On the first night of the company’s return visit to Christchurch it was an anxious cast at the theatre when the doors opened. 

Their gear, which had been railed up from the south, was held up due to the late arrival of the train. The theatre was full but so good-natured was the crowd that for 50 minutes after the show was scheduled to start they were content to wait and, at 10 to nine pm, when the show eventually got under way, their appreciation couldn’t have been greater. 

“It was all good clean fun there,” Carol grinned at the memory.

“In Greymouth and Westport ... an element of roughness and hooliganism completely ruined our visit.”

“In Greymouth and Westport especially the numbers were almost as great but an element of roughness and hooliganism completely ruined our visit. 

“We were dragged out of our taxis, pushed around, windows were broken – the show was completely spoiled.” 

Fortunately this reception is more the exception than the rule.
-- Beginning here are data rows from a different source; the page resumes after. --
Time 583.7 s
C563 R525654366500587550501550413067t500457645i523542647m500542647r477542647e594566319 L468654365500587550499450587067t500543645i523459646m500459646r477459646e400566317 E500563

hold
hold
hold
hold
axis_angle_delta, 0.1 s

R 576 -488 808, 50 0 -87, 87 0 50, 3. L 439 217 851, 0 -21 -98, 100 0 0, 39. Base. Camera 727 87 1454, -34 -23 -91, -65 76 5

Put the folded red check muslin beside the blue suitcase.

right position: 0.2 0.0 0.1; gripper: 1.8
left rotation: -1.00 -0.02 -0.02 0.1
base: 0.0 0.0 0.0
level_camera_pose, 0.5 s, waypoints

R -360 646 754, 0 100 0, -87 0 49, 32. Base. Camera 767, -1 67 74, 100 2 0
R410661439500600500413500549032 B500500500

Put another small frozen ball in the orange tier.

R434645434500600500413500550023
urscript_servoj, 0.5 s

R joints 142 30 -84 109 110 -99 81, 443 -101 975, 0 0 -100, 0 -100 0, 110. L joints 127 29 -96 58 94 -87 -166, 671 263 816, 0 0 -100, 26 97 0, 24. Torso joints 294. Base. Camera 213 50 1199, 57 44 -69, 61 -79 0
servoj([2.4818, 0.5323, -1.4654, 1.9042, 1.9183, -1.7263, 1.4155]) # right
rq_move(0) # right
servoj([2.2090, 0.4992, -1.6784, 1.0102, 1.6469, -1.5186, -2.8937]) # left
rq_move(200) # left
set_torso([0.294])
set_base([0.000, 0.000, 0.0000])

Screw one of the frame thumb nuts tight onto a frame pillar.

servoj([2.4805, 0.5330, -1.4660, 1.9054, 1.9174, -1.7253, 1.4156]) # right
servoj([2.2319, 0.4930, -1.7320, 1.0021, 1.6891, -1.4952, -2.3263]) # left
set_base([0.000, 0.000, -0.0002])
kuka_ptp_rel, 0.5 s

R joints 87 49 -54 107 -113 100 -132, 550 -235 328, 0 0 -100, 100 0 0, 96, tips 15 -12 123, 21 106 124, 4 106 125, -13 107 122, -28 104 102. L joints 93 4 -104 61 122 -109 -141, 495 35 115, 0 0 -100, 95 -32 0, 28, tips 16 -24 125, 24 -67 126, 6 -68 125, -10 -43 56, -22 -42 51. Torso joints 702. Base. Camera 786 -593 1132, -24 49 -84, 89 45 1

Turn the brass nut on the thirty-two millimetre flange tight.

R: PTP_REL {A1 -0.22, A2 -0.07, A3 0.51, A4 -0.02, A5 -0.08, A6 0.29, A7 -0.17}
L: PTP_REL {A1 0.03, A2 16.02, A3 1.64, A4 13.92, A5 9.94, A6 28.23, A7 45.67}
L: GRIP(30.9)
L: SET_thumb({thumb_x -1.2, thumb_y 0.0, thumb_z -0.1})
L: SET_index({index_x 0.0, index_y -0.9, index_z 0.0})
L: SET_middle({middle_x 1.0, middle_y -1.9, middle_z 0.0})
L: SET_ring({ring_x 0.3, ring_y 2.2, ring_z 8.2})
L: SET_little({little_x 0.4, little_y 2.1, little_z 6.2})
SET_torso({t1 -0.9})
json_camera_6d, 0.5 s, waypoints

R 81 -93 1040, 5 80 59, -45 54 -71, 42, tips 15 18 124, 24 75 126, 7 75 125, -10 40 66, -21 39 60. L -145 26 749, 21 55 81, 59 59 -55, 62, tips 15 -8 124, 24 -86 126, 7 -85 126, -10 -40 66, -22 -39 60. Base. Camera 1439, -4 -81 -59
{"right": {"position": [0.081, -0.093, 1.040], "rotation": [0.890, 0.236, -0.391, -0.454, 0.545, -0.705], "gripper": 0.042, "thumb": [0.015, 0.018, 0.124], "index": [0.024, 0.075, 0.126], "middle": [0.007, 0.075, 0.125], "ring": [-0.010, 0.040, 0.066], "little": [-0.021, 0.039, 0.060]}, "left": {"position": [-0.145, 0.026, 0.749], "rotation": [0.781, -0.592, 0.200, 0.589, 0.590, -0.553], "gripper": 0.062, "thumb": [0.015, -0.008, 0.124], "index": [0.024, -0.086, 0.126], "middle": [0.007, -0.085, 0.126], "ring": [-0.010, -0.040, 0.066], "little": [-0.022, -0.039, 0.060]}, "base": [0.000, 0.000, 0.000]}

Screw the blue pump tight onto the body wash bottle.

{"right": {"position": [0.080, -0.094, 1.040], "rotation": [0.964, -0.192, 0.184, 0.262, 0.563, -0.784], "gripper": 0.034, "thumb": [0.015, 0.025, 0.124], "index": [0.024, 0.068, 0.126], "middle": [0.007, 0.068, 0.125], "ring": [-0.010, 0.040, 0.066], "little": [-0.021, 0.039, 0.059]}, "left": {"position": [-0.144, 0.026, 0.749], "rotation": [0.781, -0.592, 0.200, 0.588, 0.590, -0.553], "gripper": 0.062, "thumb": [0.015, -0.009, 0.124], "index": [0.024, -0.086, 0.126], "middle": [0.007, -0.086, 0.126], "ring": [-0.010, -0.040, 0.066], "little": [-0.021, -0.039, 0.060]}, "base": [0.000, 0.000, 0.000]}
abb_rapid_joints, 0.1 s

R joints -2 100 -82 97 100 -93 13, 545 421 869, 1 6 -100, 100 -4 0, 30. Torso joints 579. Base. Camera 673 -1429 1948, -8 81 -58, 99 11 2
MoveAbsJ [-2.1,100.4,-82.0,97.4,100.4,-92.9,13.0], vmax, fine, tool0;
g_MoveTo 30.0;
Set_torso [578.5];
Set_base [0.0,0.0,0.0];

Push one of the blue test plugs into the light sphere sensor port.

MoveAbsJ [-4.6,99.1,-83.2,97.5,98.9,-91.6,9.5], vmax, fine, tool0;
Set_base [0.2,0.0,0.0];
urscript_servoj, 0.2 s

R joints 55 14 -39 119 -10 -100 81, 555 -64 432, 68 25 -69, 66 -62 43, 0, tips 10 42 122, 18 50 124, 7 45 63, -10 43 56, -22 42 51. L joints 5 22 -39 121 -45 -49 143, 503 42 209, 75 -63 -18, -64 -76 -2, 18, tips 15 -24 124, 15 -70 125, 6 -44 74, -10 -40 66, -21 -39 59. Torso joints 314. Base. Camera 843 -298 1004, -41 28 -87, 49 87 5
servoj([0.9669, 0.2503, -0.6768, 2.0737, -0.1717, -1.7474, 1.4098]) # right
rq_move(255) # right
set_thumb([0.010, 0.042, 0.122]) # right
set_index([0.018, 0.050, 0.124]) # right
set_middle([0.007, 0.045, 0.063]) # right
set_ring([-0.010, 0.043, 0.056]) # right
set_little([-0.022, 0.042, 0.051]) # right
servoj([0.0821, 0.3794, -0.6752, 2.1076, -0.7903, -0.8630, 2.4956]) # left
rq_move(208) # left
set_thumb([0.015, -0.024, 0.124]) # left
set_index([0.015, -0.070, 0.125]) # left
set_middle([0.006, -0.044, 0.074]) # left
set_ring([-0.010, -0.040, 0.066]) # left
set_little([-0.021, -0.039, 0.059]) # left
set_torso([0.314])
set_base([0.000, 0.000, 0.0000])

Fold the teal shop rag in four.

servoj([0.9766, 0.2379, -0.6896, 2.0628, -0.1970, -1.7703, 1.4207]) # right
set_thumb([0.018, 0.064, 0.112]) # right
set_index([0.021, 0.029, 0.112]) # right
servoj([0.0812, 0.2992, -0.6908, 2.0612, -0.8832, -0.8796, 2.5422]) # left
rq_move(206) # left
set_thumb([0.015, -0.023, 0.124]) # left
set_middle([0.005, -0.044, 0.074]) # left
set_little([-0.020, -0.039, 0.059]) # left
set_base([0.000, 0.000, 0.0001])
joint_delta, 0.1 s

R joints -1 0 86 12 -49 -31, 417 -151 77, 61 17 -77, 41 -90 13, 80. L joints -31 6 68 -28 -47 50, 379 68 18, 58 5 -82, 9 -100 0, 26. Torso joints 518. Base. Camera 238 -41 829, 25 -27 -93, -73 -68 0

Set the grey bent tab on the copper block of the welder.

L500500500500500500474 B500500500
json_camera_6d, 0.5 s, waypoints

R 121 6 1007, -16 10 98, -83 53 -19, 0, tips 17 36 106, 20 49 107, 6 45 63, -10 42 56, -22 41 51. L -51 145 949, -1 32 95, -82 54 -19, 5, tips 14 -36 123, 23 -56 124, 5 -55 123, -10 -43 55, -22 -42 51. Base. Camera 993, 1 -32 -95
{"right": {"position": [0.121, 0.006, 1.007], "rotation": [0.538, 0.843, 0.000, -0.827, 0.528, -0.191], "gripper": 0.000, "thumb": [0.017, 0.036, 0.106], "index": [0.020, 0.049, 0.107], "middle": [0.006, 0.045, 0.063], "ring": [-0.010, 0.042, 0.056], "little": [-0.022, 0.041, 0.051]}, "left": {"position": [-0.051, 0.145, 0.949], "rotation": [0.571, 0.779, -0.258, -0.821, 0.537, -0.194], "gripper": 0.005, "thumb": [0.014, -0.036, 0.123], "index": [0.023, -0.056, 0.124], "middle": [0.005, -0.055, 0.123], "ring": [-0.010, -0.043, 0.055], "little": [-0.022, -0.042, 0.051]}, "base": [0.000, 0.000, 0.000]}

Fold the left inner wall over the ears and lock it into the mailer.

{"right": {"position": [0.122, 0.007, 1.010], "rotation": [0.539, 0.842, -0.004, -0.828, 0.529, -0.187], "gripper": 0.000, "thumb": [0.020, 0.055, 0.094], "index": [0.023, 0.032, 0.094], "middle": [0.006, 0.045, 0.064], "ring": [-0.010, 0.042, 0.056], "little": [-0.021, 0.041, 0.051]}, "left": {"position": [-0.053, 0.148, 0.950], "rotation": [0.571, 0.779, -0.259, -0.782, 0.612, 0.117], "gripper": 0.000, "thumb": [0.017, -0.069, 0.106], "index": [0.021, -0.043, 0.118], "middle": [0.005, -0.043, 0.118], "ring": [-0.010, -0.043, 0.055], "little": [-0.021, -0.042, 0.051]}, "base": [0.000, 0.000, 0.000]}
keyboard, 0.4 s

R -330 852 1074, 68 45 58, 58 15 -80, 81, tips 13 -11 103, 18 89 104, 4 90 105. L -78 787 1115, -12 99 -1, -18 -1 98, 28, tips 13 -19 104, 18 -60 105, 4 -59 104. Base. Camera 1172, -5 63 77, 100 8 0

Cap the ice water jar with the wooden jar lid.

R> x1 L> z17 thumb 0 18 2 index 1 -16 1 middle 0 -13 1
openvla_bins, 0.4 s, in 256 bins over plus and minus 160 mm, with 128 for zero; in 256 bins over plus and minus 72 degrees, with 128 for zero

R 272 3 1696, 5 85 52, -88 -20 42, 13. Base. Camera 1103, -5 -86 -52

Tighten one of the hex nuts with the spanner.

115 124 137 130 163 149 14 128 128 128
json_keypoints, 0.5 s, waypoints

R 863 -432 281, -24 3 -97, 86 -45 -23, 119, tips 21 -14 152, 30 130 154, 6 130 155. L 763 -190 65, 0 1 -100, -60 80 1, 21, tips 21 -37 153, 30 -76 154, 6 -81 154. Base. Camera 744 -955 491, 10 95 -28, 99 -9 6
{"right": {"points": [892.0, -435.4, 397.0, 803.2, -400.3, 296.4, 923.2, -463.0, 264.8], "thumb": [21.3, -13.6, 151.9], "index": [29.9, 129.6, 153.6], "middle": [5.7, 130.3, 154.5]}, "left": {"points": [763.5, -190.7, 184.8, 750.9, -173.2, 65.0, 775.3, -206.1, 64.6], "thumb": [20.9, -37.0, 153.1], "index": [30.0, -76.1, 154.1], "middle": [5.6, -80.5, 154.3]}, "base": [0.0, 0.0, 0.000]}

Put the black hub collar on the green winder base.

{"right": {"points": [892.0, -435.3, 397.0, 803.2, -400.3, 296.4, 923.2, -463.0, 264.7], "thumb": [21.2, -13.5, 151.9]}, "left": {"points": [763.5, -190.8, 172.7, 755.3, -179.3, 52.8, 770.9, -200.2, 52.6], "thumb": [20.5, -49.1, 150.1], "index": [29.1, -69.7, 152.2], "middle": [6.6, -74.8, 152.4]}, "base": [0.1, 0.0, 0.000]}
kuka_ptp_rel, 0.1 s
In Dunedin and Bluff things got a bit out of hand, but overall the South Island tour was great fun. Visits to the smaller country towns, Timaru (where guitarist Peter Bazely successfully took over from Claude Papesch, the 16-year-old blind band leader, who was ill), Ashburton (where teenagers came from all the surrounding farming districts), Oamaru, and all the other one-night stops have been grand fun. 

Blenheim provided a pleasant change. Hotel accommodation wasn’t to be had so all 11 members of the cast were put up at a hostel. 

“We could really relax, spent most of the days sunbathing, there was no need to dress up for meals – it was the best rest we have had since our two-week spell at Christmas when we returned to Auckland,” says Carol. 

As a group of young people (they range from 27 down to 16) they all get along pretty well together. 

Clive Weir is their appointed social organiser and a very popular member of the gang. Needless to say, invitations to parties pour in where ever they are. More often than not it’s left to Clive to select and accept. 

“In Christchurch,” recalls Carol, “we had canoe races on the Avon. It was hilarious, everyone tipping everyone else.”

Carol and Johnny sing together only at unofficial functions, when they and other members from the cast entertain at hospitals or old people’s homes. 

“Johnny is a wonderful person to work with,” Carol gave the unanimous opinion of all the cast. “He accepts advice in the same pleasant manner as he offers it.”

Tour manager Graham Dent copes with all their problems. He was more than hot under the collar on one occasion when mirrors in the dressing rooms were conspicuous by their absence. Everybody was abusing him and the atmosphere was getting pretty hot when suddenly Claude Papesch, blind saxophonist and pianist/band leader, added his complaint: “How can I go on the stage if I haven’t a mirror in my dressing room?” 

“If anyone else complains …” Graham started to yell. Suddenly he realised everybody was laughing at him, the situation became a joke, and once again Claude proved his popularity with them all.